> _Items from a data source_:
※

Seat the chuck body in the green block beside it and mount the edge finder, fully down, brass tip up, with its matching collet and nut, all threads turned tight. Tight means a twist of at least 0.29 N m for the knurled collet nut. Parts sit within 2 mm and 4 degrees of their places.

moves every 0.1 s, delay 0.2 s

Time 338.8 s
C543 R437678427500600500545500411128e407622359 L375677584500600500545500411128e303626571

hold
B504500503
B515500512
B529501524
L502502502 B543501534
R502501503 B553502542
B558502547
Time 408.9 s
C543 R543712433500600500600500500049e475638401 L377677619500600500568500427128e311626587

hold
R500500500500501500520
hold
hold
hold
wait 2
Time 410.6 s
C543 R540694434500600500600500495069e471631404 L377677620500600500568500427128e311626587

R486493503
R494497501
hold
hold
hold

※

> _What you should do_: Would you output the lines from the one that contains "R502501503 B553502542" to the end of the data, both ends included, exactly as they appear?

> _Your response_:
R502501503 B553502542
B558502547
Time 408.9 s
C543 R543712433500600500600500500049e475638401 L377677619500600500568500427128e311626587

hold
R500500500500501500520
hold
hold
hold
wait 2
Time 410.6 s
C543 R540694434500600500600500495069e471631404 L377677620500600500568500427128e311626587

R486493503
R494497501
hold
hold
hold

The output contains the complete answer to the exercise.